Would you drink your horse’s water? Is it crystal clear and tasty? Or is it filled with algae, debris, and insects?
Too often, horses are expected to drink foul, smelly water laden with litter. But fresh, clean water is essential to your horse’s health. Thankfully, there are simple ways to help keep drinking water in the stall, barn, and pasture clean, debris- and toxin-free, and delicious.
your horse’s water needs
Horses, like humans and other animals, need water above all else to survive. Generally, a horse at rest should drink at least one gallon of water per day for every 100 pounds of body weight. But every horse is different. For instance, an active 1,200-pound draft horse may need more than 12 gallons of daily drinking water. Similarly, a 700-pound Criollo on lush, green pasture may need slightly less than 7 gallons of water per day. Regardless, there are several factors that can alter your horse’s water needs, including:
- Activity Level
- Air Temperature
- Diet and Forages
- Humidity Level
- Overall Health
- Pregnancy or Nursing
- Shows and Competitions
- Training Schedule
- Travel and Trail Rides
the benefits of water
Your horse’s health is tied to the water she drinks. Water is the basis for life. It is necessary for proper function of every cell and organ in the body. In fact, serious medical conditions can result when horses do not consume adequate amounts of water every day of the year. Drinking water helps prevent dry hay from becoming impacted, which could cause colic. Water consumption also helps eliminate the excess nitrogen consumed when horses eat large quantities of high-protein alfalfa hay. Water consumption also helps prevent dehydration.
Dehydration prevention is especially important during the warmer weather of spring and summer. Serious cases of dehydration have killed horses in as few as two days. The signs of dehydration include an unjustifiable loss of body weight, fever, increased breathing rates, lethargy, a lack of appetite, dry mucous membranes, sunken eyes, and a decreased ability to perform.
a simple test for dehydration
- Perform this simple test to check if your horse is dehydrated:
- Gently pinch your horse’s neck skin into a tent
- Release the skin you have gathered
- The skin should snap back immediately
- If the skin doesn’t snap back, your horse is dehydrated
simple ways to provide cleaner, fresher water
There are a variety of ways to offer water to your horse. Water buckets, water troughs, automatic waterers, and more help ensure a supply of water is always available to your horse. However, keeping your horse’s drinking water clean and fresh is often a much more difficult task.
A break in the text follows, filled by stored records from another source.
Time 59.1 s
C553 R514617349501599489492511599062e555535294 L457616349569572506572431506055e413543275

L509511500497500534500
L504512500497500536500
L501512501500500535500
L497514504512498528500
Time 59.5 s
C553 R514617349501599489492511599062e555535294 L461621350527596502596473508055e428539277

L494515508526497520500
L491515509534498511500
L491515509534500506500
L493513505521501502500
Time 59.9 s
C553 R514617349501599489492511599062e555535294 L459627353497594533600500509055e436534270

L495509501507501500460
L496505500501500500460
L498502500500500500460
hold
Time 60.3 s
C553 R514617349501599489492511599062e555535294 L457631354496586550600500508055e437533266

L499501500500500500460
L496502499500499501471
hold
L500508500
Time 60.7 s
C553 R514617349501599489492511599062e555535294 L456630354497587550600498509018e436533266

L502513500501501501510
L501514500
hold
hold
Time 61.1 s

The following tips will help ensure your horse’s water is always as clean as possible: Hang water buckets to help keep your horse’s drinking water clean.
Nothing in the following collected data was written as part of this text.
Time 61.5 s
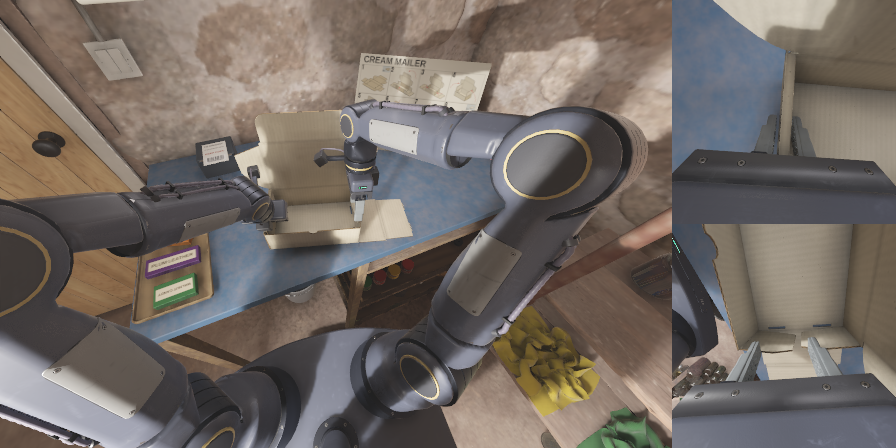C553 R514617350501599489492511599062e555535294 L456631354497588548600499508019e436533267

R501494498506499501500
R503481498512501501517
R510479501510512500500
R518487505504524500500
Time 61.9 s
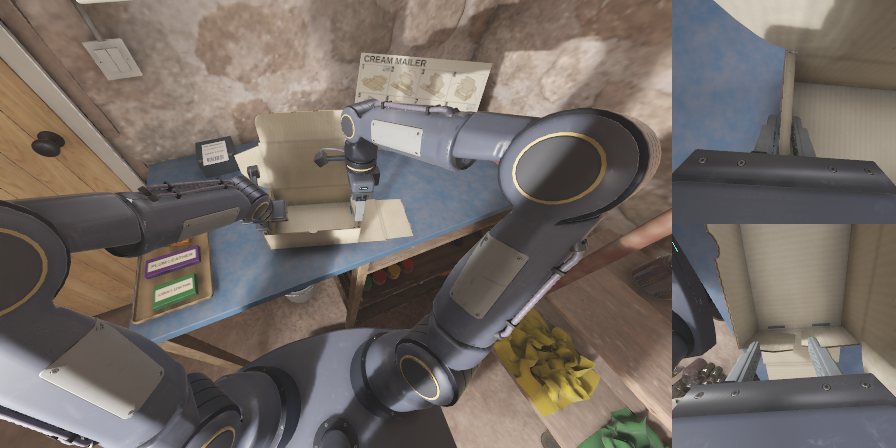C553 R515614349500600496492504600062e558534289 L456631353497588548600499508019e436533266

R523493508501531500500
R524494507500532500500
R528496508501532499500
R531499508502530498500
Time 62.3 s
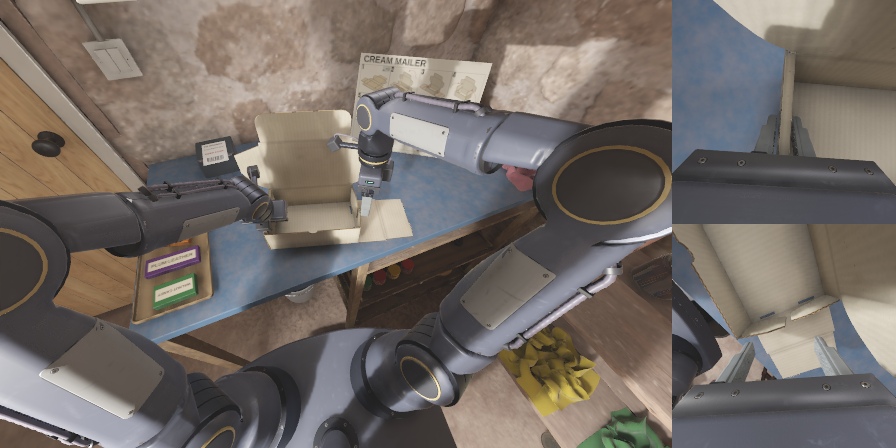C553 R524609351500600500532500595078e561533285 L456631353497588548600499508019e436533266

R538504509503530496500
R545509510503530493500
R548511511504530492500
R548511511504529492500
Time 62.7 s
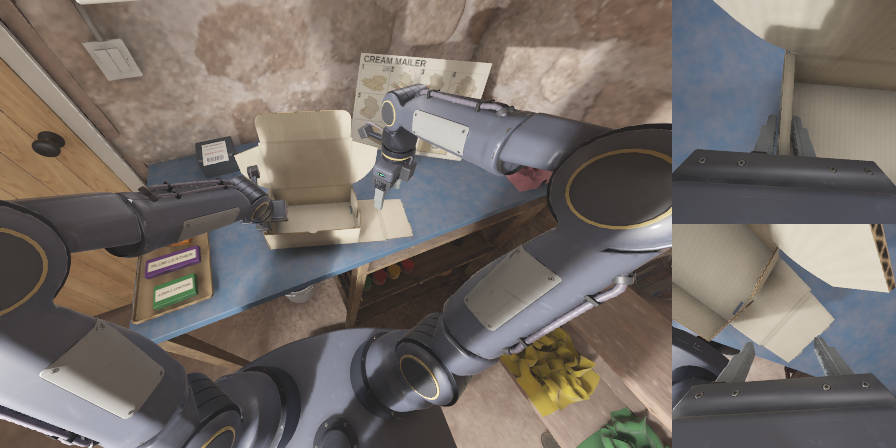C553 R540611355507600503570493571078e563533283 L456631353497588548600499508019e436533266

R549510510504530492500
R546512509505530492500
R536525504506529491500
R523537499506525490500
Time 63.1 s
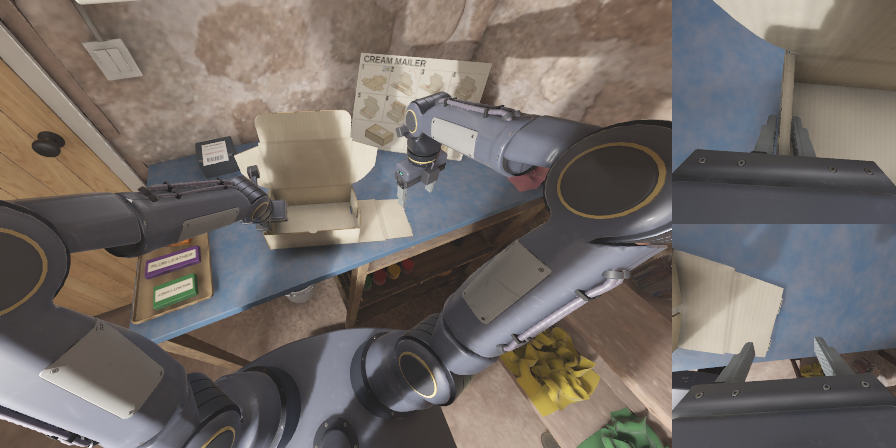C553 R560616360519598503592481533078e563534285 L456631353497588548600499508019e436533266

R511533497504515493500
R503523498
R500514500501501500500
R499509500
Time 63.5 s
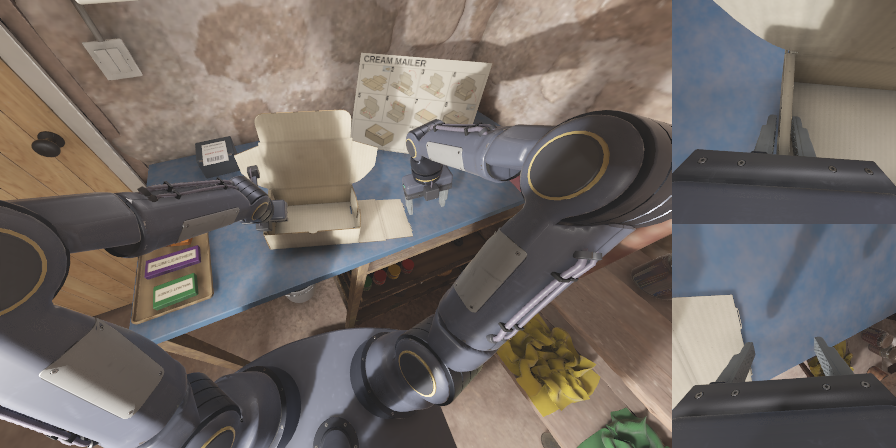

- use hanging buckets – hang a suitable water bucket in your horse’s stall. By lifting the bucket off of the stall floor you help prevent waste, bedding, food, and other debris from falling into the water. A hanging bucket also helps prevent your horse from knocking the bucket over and spilling her water.
- clean waterers often – remove leaves, hay, insects, and other debris daily. Then refill your horse’s bucket with fresh, clean water. Depending on how clean the water stays, occasionally scrub the bucket with a bristle brush and vinegar. Rinse well. Clean stock tanks with a simple, drop-in cleaner. If insect contamination is a problem consider perimeter sprays and traps to help control them. In water troughs, consider an insect control additive, such as the Mosquito Torpedo, and clean with a scraper.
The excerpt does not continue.